Lo que nadie puede discutir es la coherencia de Abel Tesfaye: después de hacer una de la peores series de 2023, ahora hace una de las peores películas de 2025. Pero comparado con The Idol, aquella serie de HBO donde interpretaba a un gurú sexual que manipulaba a una pop star, Hurry Up Tomorrow resulta menos honesta. En la serie al menos había una voluntad de degradación, de patetismo. Aquí busca compasión, comprensión, quizás hasta admiración por su capacidad de sufrir.

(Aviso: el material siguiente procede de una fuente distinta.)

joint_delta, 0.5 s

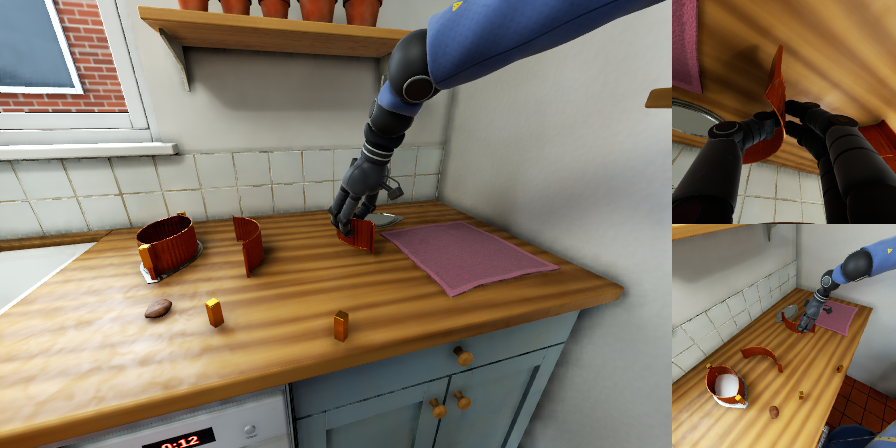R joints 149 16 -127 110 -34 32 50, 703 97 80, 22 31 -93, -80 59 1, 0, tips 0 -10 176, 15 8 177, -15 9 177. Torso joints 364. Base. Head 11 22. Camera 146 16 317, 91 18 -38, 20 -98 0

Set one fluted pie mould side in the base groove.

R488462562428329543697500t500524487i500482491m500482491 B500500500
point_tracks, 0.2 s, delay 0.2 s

Esta es la historia de un imperio personal que se desmorona, de un hombre que construyó su identidad sobre una máscara y ahora no sabe cómo quitársela sin desaparecer en el proceso. Quizás haya algo genuino en la figura de este hombre de treinta y cinco años que quiere cambiar, que dice estar cansado de mentir, que busca algún tipo de redención. Pero la película convierte esa búsqueda en teatro, en performance, en ese tipo de confesión pública que funciona más como promoción que como catarsis.

Hurry Up Tomorrow es, en definitiva, un proyecto de marketing emocional: la venta de una crisis como producto, el packaging de la angustia como brand experience. Tesfaye quiere jubilarse de The Weeknd, pero antes necesita convencernos –y quizás convencerse– de que vale la pena extrañarlo.

Tesfaye prometió mostrar su alma y solo exhibió su espejo roto. Pero tal vez ese sea, después de todo, el retrato más verdadero que podía hacer de sí mismo: un hombre tan enamorado de su propia imagen que incluso cuando intenta destruirla, no puede evitar admirar los pedazos.